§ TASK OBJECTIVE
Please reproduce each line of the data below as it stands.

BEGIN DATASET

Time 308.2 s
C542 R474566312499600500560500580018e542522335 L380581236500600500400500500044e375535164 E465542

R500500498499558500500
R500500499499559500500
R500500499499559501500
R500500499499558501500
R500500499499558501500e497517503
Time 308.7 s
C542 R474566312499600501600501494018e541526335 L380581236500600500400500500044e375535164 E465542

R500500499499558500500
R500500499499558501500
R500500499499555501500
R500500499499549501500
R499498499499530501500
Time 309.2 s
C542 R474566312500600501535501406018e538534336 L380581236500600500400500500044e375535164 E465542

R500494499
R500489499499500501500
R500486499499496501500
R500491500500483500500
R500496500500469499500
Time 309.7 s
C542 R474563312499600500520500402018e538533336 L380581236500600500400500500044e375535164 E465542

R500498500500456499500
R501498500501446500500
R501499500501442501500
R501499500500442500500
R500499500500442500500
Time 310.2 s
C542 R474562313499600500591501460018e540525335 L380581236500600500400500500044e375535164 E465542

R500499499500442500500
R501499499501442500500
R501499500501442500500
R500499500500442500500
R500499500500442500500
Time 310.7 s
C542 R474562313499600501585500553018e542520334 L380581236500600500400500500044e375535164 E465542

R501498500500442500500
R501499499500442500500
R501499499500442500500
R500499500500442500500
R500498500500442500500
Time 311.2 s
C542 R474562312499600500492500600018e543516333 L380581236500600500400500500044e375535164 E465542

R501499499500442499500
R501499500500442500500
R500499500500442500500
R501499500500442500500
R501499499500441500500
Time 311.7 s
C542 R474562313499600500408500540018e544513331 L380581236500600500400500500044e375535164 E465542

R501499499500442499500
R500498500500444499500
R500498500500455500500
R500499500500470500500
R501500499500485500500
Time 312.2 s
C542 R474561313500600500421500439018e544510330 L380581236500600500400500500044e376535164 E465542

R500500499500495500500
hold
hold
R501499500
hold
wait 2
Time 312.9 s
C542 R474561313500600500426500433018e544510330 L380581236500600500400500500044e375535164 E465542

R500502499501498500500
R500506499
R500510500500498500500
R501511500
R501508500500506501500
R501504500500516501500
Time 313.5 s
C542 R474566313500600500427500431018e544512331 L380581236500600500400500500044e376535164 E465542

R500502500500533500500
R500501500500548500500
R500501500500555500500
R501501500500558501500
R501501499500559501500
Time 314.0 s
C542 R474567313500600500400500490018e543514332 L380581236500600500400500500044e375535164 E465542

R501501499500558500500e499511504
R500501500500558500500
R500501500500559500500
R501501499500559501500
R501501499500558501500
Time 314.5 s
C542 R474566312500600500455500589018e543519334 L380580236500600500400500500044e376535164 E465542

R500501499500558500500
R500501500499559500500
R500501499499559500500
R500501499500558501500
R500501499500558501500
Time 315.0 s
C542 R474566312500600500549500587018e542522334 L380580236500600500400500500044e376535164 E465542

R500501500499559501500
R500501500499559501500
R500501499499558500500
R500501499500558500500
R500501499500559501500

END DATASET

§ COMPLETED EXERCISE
Time 308.2 s
C542 R474566312499600500560500580018e542522335 L380581236500600500400500500044e375535164 E465542

R500500498499558500500
R500500499499559500500
R500500499499559501500
R500500499499558501500
R500500499499558501500e497517503
Time 308.7 s
C542 R474566312499600501600501494018e541526335 L380581236500600500400500500044e375535164 E465542

R500500499499558500500
R500500499499558501500
R500500499499555501500
R500500499499549501500
R499498499499530501500
Time 309.2 s
C542 R474566312500600501535501406018e538534336 L380581236500600500400500500044e375535164 E465542

R500494499
R500489499499500501500
R500486499499496501500
R500491500500483500500
R500496500500469499500
Time 309.7 s
C542 R474563312499600500520500402018e538533336 L380581236500600500400500500044e375535164 E465542

R500498500500456499500
R501498500501446500500
R501499500501442501500
R501499500500442500500
R500499500500442500500
Time 310.2 s
C542 R474562313499600500591501460018e540525335 L380581236500600500400500500044e375535164 E465542

R500499499500442500500
R501499499501442500500
R501499500501442500500
R500499500500442500500
R500499500500442500500
Time 310.7 s
C542 R474562313499600501585500553018e542520334 L380581236500600500400500500044e375535164 E465542

R501498500500442500500
R501499499500442500500
R501499499500442500500
R500499500500442500500
R500498500500442500500
Time 311.2 s
C542 R474562312499600500492500600018e543516333 L380581236500600500400500500044e375535164 E465542

R501499499500442499500
R501499500500442500500
R500499500500442500500
R501499500500442500500
R501499499500441500500
Time 311.7 s
C542 R474562313499600500408500540018e544513331 L380581236500600500400500500044e375535164 E465542

R501499499500442499500
R500498500500444499500
R500498500500455500500
R500499500500470500500
R501500499500485500500
Time 312.2 s
C542 R474561313500600500421500439018e544510330 L380581236500600500400500500044e376535164 E465542

R500500499500495500500
hold
hold
R501499500
hold
wait 2
Time 312.9 s
C542 R474561313500600500426500433018e544510330 L380581236500600500400500500044e375535164 E465542

R500502499501498500500
R500506499
R500510500500498500500
R501511500
R501508500500506501500
R501504500500516501500
Time 313.5 s
C542 R474566313500600500427500431018e544512331 L380581236500600500400500500044e376535164 E465542

R500502500500533500500
R500501500500548500500
R500501500500555500500
R501501500500558501500
R501501499500559501500
Time 314.0 s
C542 R474567313500600500400500490018e543514332 L380581236500600500400500500044e375535164 E465542

R501501499500558500500e499511504
R500501500500558500500
R500501500500559500500
R501501499500559501500
R501501499500558501500
Time 314.5 s
C542 R474566312500600500455500589018e543519334 L380580236500600500400500500044e376535164 E465542

R500501499500558500500
R500501500499559500500
R500501499499559500500
R500501499500558501500
R500501499500558501500
Time 315.0 s
C542 R474566312500600500549500587018e542522334 L380580236500600500400500500044e376535164 E465542

R500501500499559501500
R500501500499559501500
R500501499499558500500
R500501499500558500500
R500501499500559501500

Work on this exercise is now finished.